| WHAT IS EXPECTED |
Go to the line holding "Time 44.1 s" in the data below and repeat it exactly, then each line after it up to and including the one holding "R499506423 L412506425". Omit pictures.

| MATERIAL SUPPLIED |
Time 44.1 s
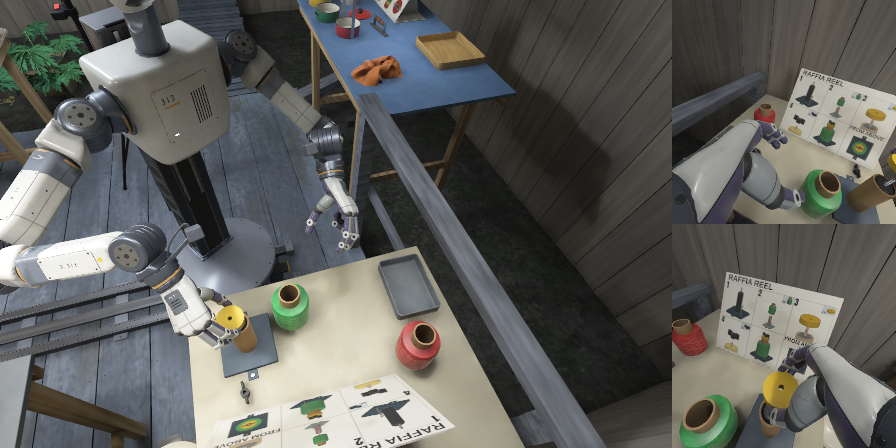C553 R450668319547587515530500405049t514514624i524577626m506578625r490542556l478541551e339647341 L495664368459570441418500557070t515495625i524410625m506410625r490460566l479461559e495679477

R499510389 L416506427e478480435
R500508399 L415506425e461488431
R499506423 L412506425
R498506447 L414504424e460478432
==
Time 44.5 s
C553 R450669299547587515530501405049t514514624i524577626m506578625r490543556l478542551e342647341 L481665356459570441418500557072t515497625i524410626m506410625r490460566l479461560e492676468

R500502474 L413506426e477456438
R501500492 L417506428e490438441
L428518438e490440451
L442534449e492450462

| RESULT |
Time 44.1 s
C553 R450668319547587515530500405049t514514624i524577626m506578625r490542556l478541551e339647341 L495664368459570441418500557070t515495625i524410625m506410625r490460566l479461559e495679477

R499510389 L416506427e478480435
R500508399 L415506425e461488431
R499506423 L412506425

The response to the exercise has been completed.